3. The method according to claim 1, wherein step c) comprises High Performance Liquid chromatography (HPLC), Fast protein liquid chromatography (FPLC), filtration techniques, field flow fractionation, centrifugation or other techniques known as state in the art for the separation of biomolecules from bacterial lysates.

4. The method according to claim 1, wherein the first fusion protein of the composition exhibits an amino acid sequence selected from the group consisting SEQ ID NO:29, 31, 33, 35, 37, 39, and 41, and wherein the second fusion of the composition protein exhibits an amino acid sequence selected from the group consisting SEQ ID NO:43, 45, 47, 49, 51, 53, and 55.

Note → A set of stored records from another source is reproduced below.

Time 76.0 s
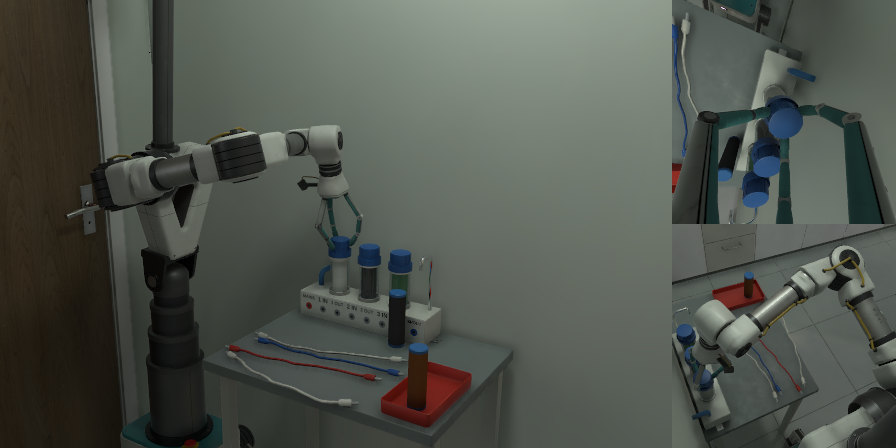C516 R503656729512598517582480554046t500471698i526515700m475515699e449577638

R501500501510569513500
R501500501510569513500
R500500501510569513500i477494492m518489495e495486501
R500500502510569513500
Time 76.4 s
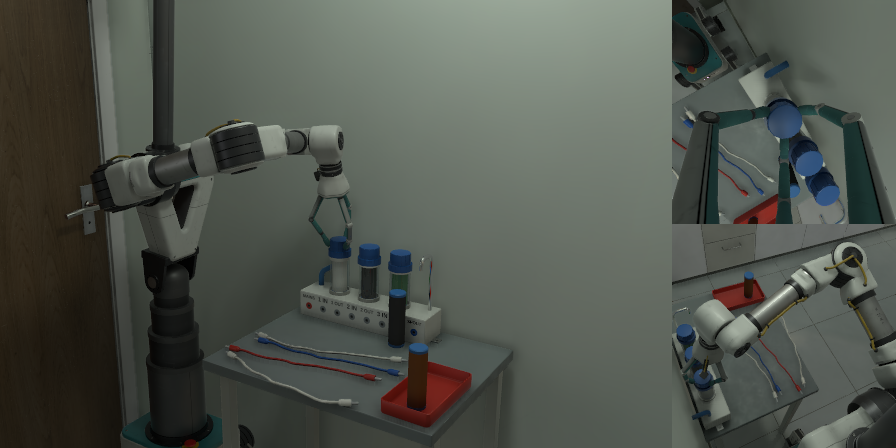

5. The method according to claim 1, wherein the step b) comprises an incubation temperature preferably of 20.degree. C. to 40.degree. C., and an incubation time preferably of 1 h to 72 h.

6. A mycobacterial lysate prepared by degrading mycobacteria obtained by a method according to claim 1.

7. A vaccine composition for preventing a disease caused by a Mycobacterium species comprising the mycobacterial lysate according to claim 6.

8. The vaccine composition according to claim 7, further comprising an adjuvant and/or a pharmaceutical acceptable carrier.

9. An antibody or an antibody fragment generated by the administration of the mycobacterial lysate according to claim 6.

10. The antibody according to claim 9, wherein the antibody monoclonal or polyclonal.

11. A method of preventing or treating an infectious disease caused by a Mycobacterium species comprising administering to a subject in need thereof a pharmaceutical composition comprising the antibody or antibody fragment according to claim 9.